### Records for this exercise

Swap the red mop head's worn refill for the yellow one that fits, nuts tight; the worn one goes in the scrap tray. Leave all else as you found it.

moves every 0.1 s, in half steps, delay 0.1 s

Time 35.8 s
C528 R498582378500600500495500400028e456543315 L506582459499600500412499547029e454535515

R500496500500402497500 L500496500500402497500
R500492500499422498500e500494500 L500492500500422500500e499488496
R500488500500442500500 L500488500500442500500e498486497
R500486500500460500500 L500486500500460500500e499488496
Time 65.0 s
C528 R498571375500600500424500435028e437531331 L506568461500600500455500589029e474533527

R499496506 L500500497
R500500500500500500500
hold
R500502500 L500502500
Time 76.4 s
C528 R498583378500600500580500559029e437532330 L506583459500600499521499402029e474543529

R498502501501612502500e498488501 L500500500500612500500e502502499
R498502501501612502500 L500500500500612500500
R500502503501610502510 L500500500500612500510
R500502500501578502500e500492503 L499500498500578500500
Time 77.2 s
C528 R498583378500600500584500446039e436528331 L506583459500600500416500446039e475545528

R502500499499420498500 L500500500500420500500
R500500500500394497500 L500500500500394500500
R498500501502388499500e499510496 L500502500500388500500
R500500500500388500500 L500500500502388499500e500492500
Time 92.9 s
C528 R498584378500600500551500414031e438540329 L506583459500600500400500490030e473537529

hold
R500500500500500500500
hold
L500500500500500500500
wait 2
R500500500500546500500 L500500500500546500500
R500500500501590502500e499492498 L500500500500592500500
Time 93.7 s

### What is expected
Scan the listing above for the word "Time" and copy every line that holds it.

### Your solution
Time 35.8 s
Time 65.0 s
Time 76.4 s
Time 77.2 s
Time 92.9 s
Time 93.7 s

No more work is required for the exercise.